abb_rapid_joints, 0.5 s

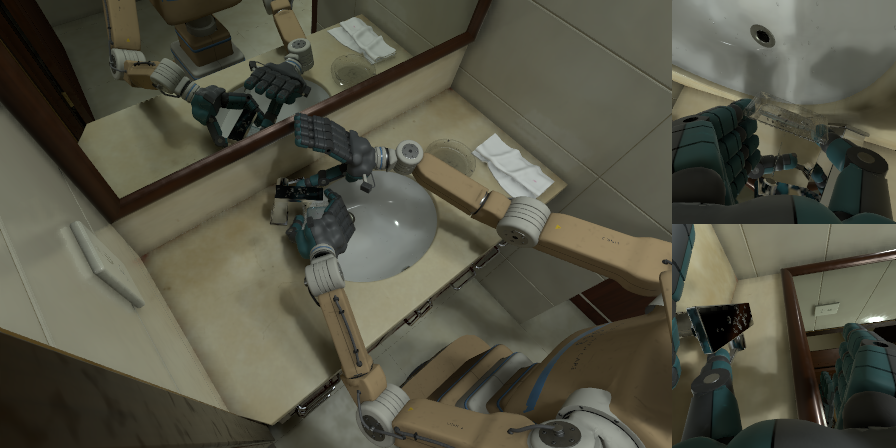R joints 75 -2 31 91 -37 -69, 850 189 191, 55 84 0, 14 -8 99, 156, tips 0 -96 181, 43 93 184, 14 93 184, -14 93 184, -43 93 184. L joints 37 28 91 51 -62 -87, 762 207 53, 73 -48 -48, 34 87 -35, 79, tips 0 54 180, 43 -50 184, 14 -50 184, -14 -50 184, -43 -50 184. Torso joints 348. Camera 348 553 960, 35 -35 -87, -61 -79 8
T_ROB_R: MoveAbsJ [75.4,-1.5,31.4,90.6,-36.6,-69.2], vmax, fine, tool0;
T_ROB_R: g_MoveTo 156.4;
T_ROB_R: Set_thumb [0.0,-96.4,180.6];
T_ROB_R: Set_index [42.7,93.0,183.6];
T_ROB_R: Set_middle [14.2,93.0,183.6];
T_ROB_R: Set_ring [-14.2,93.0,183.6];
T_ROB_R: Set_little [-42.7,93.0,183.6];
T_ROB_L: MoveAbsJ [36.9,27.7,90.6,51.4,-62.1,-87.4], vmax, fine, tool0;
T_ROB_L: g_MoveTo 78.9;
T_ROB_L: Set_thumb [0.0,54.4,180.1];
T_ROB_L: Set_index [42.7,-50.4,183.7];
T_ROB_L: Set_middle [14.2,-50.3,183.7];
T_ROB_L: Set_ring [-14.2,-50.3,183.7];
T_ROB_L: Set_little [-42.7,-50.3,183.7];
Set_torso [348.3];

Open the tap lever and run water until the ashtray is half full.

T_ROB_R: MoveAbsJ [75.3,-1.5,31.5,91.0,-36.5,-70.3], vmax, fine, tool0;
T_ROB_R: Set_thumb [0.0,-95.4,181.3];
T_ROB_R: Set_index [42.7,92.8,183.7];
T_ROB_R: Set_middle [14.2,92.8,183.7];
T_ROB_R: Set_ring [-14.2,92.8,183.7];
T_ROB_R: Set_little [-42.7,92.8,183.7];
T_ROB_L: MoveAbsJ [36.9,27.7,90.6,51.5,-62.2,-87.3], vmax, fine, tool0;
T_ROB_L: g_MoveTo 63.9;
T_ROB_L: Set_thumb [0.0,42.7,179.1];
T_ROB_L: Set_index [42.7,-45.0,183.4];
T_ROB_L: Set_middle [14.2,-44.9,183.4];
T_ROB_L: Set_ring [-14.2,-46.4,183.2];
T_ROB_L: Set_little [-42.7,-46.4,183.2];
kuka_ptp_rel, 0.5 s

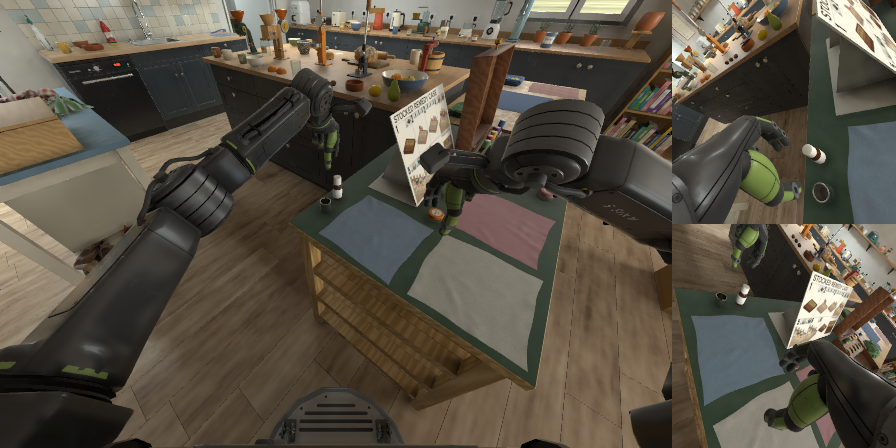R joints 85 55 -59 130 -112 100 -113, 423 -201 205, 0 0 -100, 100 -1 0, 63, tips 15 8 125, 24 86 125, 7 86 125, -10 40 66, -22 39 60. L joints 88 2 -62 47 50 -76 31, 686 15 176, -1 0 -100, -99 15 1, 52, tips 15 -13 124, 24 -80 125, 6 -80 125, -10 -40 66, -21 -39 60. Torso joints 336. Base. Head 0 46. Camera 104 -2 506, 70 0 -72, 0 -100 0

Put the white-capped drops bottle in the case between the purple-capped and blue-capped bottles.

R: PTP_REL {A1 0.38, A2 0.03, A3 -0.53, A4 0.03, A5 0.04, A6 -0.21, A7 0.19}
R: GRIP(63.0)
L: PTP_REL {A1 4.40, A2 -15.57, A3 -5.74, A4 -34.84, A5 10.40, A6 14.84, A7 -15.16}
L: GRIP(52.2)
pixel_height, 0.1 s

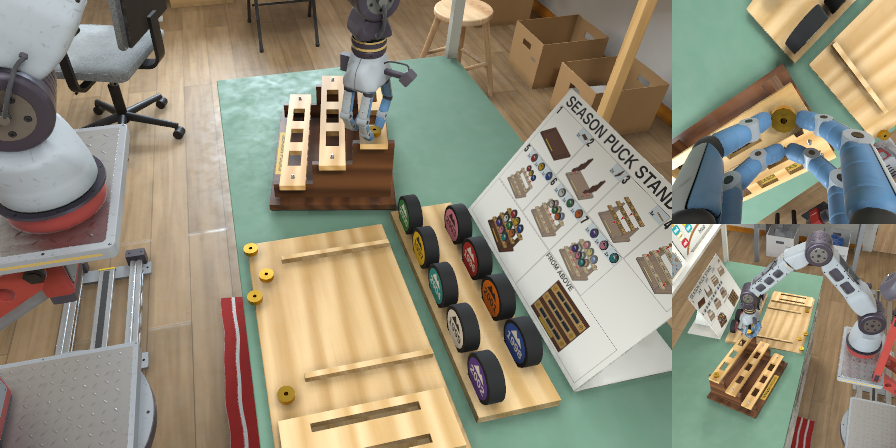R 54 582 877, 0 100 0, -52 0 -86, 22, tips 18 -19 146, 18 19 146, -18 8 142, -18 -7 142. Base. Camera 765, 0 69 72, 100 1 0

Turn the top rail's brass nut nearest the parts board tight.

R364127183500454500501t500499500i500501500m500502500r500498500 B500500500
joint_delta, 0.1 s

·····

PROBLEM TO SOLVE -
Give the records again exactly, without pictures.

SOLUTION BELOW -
abb_rapid_joints, 0.5 s

R joints 75 -2 31 91 -37 -69, 850 189 191, 55 84 0, 14 -8 99, 156, tips 0 -96 181, 43 93 184, 14 93 184, -14 93 184, -43 93 184. L joints 37 28 91 51 -62 -87, 762 207 53, 73 -48 -48, 34 87 -35, 79, tips 0 54 180, 43 -50 184, 14 -50 184, -14 -50 184, -43 -50 184. Torso joints 348. Camera 348 553 960, 35 -35 -87, -61 -79 8
T_ROB_R: MoveAbsJ [75.4,-1.5,31.4,90.6,-36.6,-69.2], vmax, fine, tool0;
T_ROB_R: g_MoveTo 156.4;
T_ROB_R: Set_thumb [0.0,-96.4,180.6];
T_ROB_R: Set_index [42.7,93.0,183.6];
T_ROB_R: Set_middle [14.2,93.0,183.6];
T_ROB_R: Set_ring [-14.2,93.0,183.6];
T_ROB_R: Set_little [-42.7,93.0,183.6];
T_ROB_L: MoveAbsJ [36.9,27.7,90.6,51.4,-62.1,-87.4], vmax, fine, tool0;
T_ROB_L: g_MoveTo 78.9;
T_ROB_L: Set_thumb [0.0,54.4,180.1];
T_ROB_L: Set_index [42.7,-50.4,183.7];
T_ROB_L: Set_middle [14.2,-50.3,183.7];
T_ROB_L: Set_ring [-14.2,-50.3,183.7];
T_ROB_L: Set_little [-42.7,-50.3,183.7];
Set_torso [348.3];

Open the tap lever and run water until the ashtray is half full.

T_ROB_R: MoveAbsJ [75.3,-1.5,31.5,91.0,-36.5,-70.3], vmax, fine, tool0;
T_ROB_R: Set_thumb [0.0,-95.4,181.3];
T_ROB_R: Set_index [42.7,92.8,183.7];
T_ROB_R: Set_middle [14.2,92.8,183.7];
T_ROB_R: Set_ring [-14.2,92.8,183.7];
T_ROB_R: Set_little [-42.7,92.8,183.7];
T_ROB_L: MoveAbsJ [36.9,27.7,90.6,51.5,-62.2,-87.3], vmax, fine, tool0;
T_ROB_L: g_MoveTo 63.9;
T_ROB_L: Set_thumb [0.0,42.7,179.1];
T_ROB_L: Set_index [42.7,-45.0,183.4];
T_ROB_L: Set_middle [14.2,-44.9,183.4];
T_ROB_L: Set_ring [-14.2,-46.4,183.2];
T_ROB_L: Set_little [-42.7,-46.4,183.2];
kuka_ptp_rel, 0.5 s

R joints 85 55 -59 130 -112 100 -113, 423 -201 205, 0 0 -100, 100 -1 0, 63, tips 15 8 125, 24 86 125, 7 86 125, -10 40 66, -22 39 60. L joints 88 2 -62 47 50 -76 31, 686 15 176, -1 0 -100, -99 15 1, 52, tips 15 -13 124, 24 -80 125, 6 -80 125, -10 -40 66, -21 -39 60. Torso joints 336. Base. Head 0 46. Camera 104 -2 506, 70 0 -72, 0 -100 0

Put the white-capped drops bottle in the case between the purple-capped and blue-capped bottles.

R: PTP_REL {A1 0.38, A2 0.03, A3 -0.53, A4 0.03, A5 0.04, A6 -0.21, A7 0.19}
R: GRIP(63.0)
L: PTP_REL {A1 4.40, A2 -15.57, A3 -5.74, A4 -34.84, A5 10.40, A6 14.84, A7 -15.16}
L: GRIP(52.2)
pixel_height, 0.1 s

R 54 582 877, 0 100 0, -52 0 -86, 22, tips 18 -19 146, 18 19 146, -18 8 142, -18 -7 142. Base. Camera 765, 0 69 72, 100 1 0

Turn the top rail's brass nut nearest the parts board tight.

R364127183500454500501t500499500i500501500m500502500r500498500 B500500500
joint_delta, 0.1 s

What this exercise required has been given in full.